By Published On: March 28th, 2013

In this next part of Active Mum, Healthy Baby, we are progressing through the pre-pregnancy phase to prepare the body for the baby!

This 2nd week, we look at Ab Prep with Progression. Having worked on Pelvic Floor and Transverse Abdominal, we move on to strengthen the other 3 layers of abdominals- Internal & External Oblique & Rectus Abdominal.

(Note: This exercise is progressive and specific to this stage of pregnancy. Working on this exercise while undergoing other stages may constitute a risk that might be unsafe for mum and baby. Beware!) 

Ab Prep

As one of the foundation exercise in any Pilates program, this exercise has a lot of emphasis placed on it. From good movement to precise firing pattern, there is a high demand for quality rather than quantity. With the right amount of activation, we can strengthen the abdominals while maintaining a good healthy back as we avoid switching off Multifidus in the back.

Start: Supine with slight curvature in the lower back, ribs heavy as sandbag, knees bent.

Inhale: Nod the head, lengthen the crown away while keeping the head on the ground.
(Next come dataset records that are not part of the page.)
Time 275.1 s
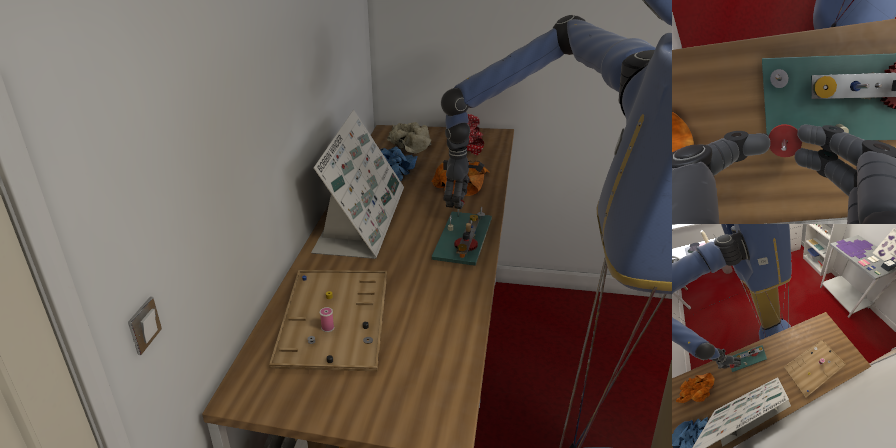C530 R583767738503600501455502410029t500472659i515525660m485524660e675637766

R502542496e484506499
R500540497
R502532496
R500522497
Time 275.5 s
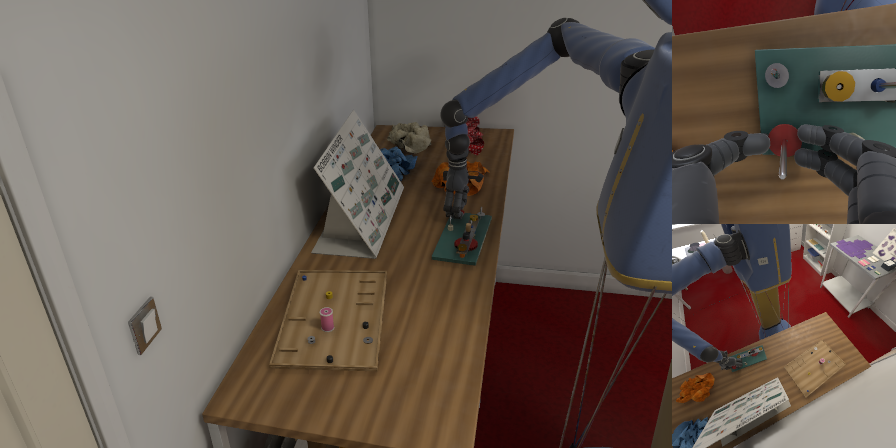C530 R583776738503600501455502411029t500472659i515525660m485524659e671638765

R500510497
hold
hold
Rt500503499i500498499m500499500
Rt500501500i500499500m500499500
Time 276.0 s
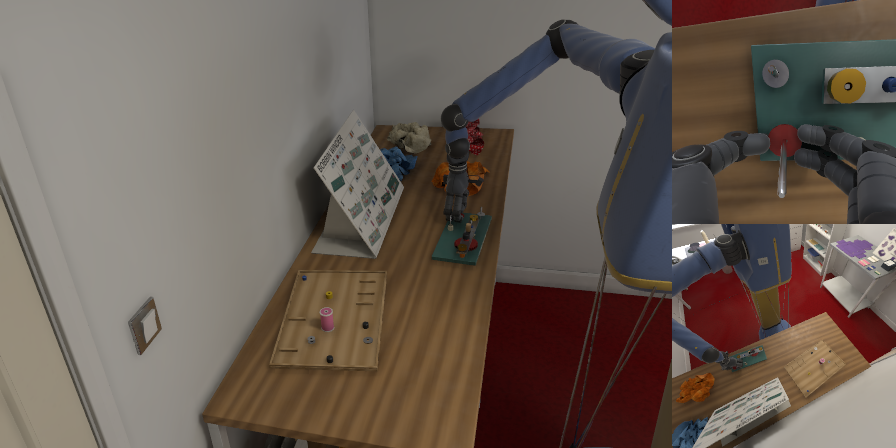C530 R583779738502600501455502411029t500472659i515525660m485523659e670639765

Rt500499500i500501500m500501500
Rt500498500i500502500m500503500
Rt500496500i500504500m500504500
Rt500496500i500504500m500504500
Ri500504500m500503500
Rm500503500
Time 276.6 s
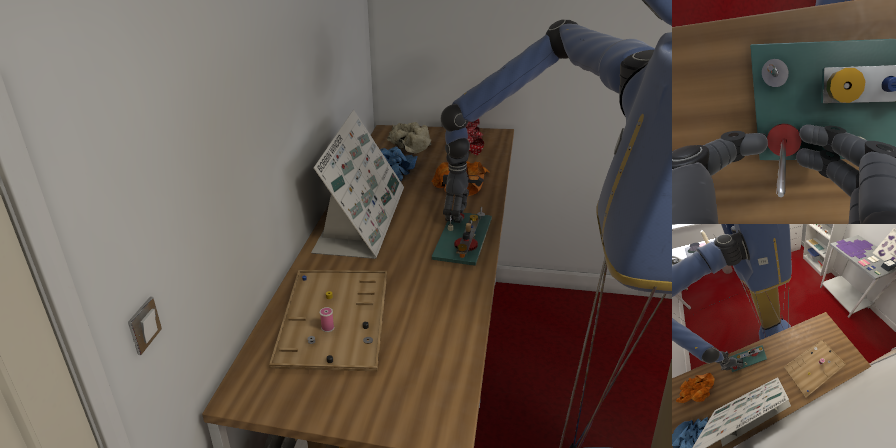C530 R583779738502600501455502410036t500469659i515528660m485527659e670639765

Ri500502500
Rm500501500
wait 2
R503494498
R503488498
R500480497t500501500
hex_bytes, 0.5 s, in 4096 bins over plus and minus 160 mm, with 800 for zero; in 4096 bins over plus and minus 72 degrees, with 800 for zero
Exhale: Bring navel towards the spine, shorten abdominals to lift the torso while maintaining curvature in the lower back. With eye line on the knee, support the weight of the head in the same hand while reaching the other away to challenge the body in equal bilateral flexion.

Inhale: Stay. Looking at the knees still.

Inhale: Nod the head, lengthen the crown away.

Exhale: Lower torso & head down while maintaining curvature in lower back.

Exhale: Repeat it for another 5-7 times.

Remember, it’s really quality we are looking at rather than quantity.

 

Progressing the Exercise!

Once perfect form is mastered, the natural progression will be towards more work done through the following sequence of increasing difficulty-

  1. Holding at the top: In the flexed position with one hand supporting behind head, hold for 5 seconds while breathing normally before lowering down into the next repetition.
  2. Pulses: In the flexed position with one hand supporting behind head, now lower half way before reaching back up again. Do that for 12- 16 pulses before resting.
  3. Table top legs: Keep the spine in neutral while bending knees and hip 90 degrees in the air.

As we progress to being very comfortable with the first progression of holding, we can move onto pulses then ultimately table top legs. The whole idea is to maintain quality throughout and resist the temptation in jumping queue to the most advance. Let’s work towards a strong core with good PF & TA activation and a healthy back!

For an enjoyable 9 months and beyond!